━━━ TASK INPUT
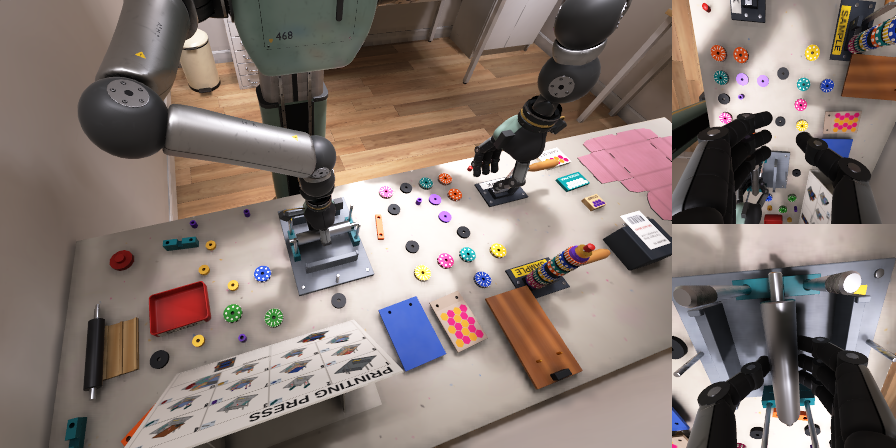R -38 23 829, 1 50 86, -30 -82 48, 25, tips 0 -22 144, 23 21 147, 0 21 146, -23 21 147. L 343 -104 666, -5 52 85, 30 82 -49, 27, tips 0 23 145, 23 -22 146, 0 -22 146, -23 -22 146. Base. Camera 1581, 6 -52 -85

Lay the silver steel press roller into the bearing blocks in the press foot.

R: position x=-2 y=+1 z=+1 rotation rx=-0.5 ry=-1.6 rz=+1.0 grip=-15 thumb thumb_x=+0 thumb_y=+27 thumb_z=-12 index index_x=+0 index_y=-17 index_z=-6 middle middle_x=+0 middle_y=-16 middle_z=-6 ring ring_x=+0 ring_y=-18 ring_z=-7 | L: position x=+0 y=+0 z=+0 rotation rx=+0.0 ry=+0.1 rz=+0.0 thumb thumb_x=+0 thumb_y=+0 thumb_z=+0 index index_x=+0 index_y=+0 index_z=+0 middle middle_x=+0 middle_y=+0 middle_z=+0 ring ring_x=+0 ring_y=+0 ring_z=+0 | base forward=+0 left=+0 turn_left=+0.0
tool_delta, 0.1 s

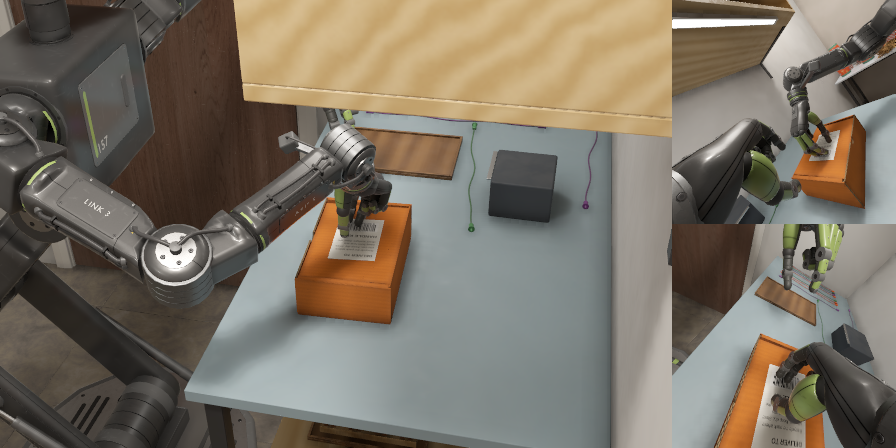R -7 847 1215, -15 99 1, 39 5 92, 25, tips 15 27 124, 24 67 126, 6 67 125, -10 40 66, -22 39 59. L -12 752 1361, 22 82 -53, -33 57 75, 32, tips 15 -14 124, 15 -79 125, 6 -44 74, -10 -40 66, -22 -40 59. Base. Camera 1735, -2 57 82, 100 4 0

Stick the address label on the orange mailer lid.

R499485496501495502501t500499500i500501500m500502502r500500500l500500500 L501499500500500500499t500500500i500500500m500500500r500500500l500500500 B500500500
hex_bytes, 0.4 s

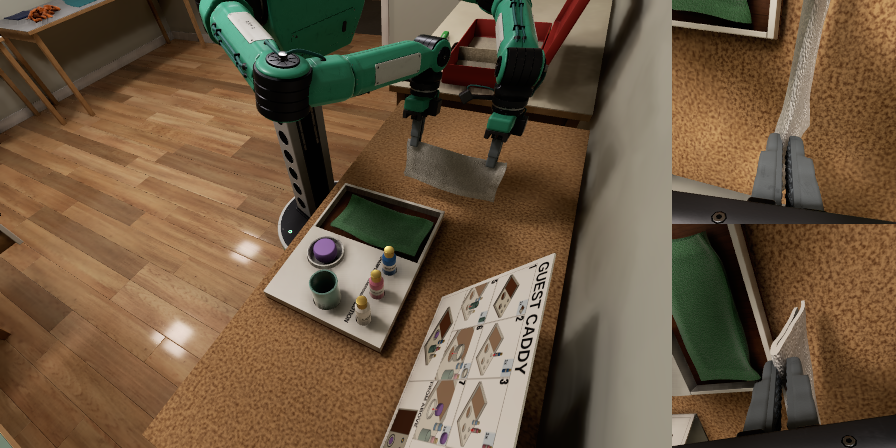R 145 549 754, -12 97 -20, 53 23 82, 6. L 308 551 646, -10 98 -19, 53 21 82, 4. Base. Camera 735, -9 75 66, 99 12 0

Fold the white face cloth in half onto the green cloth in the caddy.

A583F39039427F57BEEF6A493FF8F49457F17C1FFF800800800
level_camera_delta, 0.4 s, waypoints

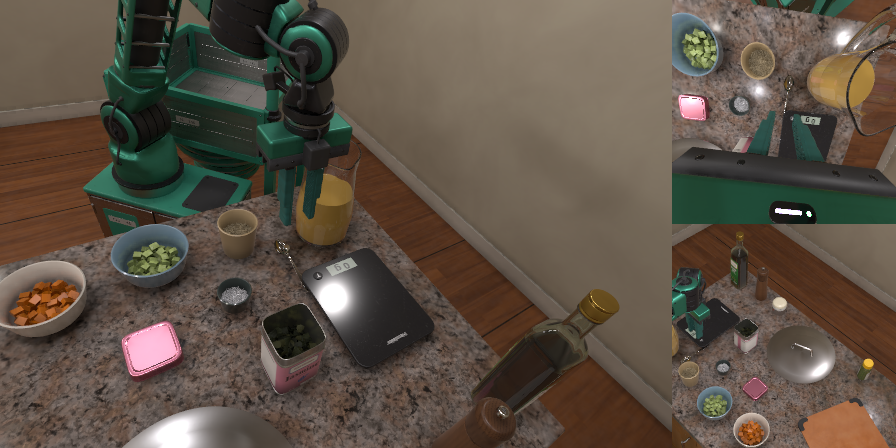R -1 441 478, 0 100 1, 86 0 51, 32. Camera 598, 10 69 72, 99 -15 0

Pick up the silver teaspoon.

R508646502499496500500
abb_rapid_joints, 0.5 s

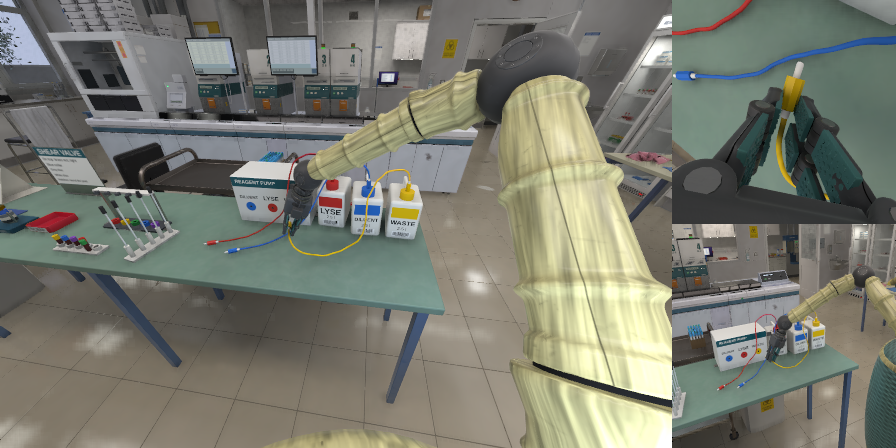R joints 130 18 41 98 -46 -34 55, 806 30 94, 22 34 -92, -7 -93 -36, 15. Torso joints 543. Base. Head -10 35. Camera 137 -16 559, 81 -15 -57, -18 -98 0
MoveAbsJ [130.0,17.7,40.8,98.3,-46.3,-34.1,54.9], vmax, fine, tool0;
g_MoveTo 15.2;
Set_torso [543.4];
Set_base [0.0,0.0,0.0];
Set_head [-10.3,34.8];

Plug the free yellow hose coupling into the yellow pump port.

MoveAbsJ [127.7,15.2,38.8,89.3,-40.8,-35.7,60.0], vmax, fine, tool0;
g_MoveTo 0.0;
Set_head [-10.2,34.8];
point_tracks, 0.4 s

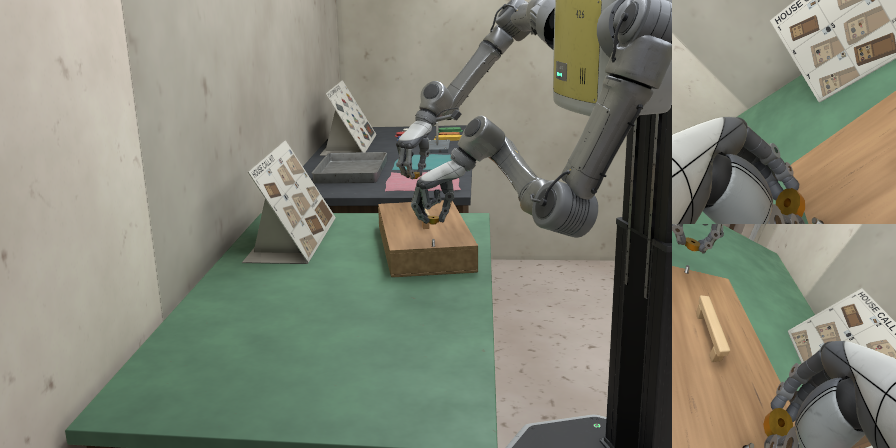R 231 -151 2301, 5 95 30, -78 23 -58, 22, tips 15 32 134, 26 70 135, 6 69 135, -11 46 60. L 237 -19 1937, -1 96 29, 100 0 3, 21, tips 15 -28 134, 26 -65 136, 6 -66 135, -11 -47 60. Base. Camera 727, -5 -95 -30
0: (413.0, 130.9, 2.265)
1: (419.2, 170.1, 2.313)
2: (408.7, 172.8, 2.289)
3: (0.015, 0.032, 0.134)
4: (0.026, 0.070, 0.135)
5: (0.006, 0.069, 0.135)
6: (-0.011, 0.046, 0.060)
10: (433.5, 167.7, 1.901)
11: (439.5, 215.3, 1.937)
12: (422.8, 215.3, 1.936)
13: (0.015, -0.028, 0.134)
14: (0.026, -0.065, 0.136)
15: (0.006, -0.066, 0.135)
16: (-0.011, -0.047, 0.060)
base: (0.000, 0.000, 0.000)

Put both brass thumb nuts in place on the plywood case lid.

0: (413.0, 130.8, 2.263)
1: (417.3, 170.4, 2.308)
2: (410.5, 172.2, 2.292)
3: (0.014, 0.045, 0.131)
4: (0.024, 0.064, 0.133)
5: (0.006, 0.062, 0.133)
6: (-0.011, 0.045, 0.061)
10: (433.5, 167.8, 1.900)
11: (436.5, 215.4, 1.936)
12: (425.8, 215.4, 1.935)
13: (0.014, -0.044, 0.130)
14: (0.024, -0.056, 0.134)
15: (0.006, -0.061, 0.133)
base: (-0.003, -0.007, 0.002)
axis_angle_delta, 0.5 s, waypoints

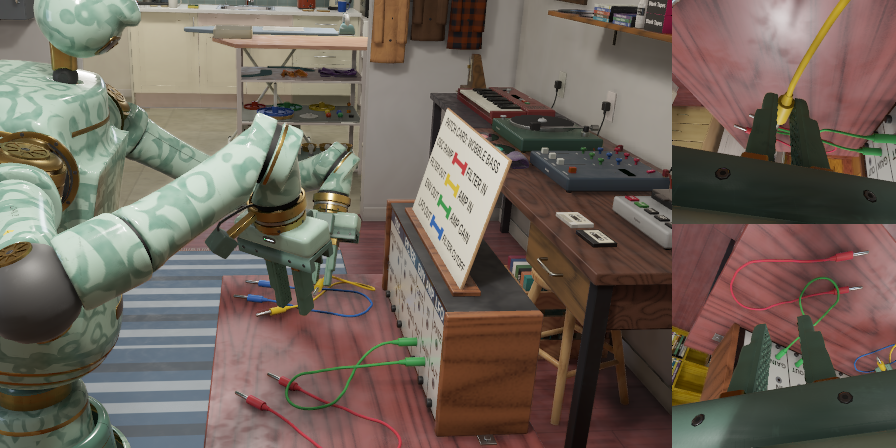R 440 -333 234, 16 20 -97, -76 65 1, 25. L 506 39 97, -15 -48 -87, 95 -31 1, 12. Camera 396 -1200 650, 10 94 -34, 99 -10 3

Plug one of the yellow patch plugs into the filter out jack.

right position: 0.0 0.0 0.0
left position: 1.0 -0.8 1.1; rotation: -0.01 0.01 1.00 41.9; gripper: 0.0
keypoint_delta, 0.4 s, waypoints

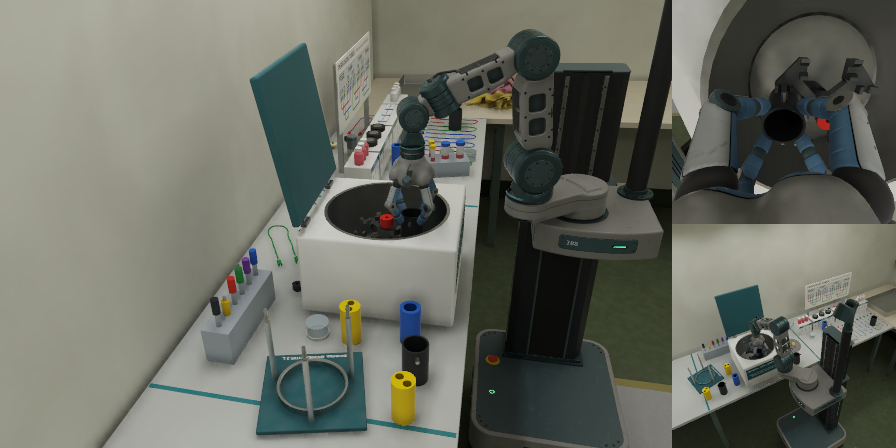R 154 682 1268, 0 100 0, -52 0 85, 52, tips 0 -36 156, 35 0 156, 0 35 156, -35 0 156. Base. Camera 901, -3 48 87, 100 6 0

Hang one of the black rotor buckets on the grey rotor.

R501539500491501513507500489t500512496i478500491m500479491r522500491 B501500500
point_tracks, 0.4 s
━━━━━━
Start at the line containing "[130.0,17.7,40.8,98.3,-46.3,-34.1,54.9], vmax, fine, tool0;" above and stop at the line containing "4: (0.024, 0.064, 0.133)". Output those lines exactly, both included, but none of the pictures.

MoveAbsJ [130.0,17.7,40.8,98.3,-46.3,-34.1,54.9], vmax, fine, tool0;
g_MoveTo 15.2;
Set_torso [543.4];
Set_base [0.0,0.0,0.0];
Set_head [-10.3,34.8];

Plug the free yellow hose coupling into the yellow pump port.

MoveAbsJ [127.7,15.2,38.8,89.3,-40.8,-35.7,60.0], vmax, fine, tool0;
g_MoveTo 0.0;
Set_head [-10.2,34.8];
point_tracks, 0.4 s

R 231 -151 2301, 5 95 30, -78 23 -58, 22, tips 15 32 134, 26 70 135, 6 69 135, -11 46 60. L 237 -19 1937, -1 96 29, 100 0 3, 21, tips 15 -28 134, 26 -65 136, 6 -66 135, -11 -47 60. Base. Camera 727, -5 -95 -30
0: (413.0, 130.9, 2.265)
1: (419.2, 170.1, 2.313)
2: (408.7, 172.8, 2.289)
3: (0.015, 0.032, 0.134)
4: (0.026, 0.070, 0.135)
5: (0.006, 0.069, 0.135)
6: (-0.011, 0.046, 0.060)
10: (433.5, 167.7, 1.901)
11: (439.5, 215.3, 1.937)
12: (422.8, 215.3, 1.936)
13: (0.015, -0.028, 0.134)
14: (0.026, -0.065, 0.136)
15: (0.006, -0.066, 0.135)
16: (-0.011, -0.047, 0.060)
base: (0.000, 0.000, 0.000)

Put both brass thumb nuts in place on the plywood case lid.

0: (413.0, 130.8, 2.263)
1: (417.3, 170.4, 2.308)
2: (410.5, 172.2, 2.292)
3: (0.014, 0.045, 0.131)
4: (0.024, 0.064, 0.133)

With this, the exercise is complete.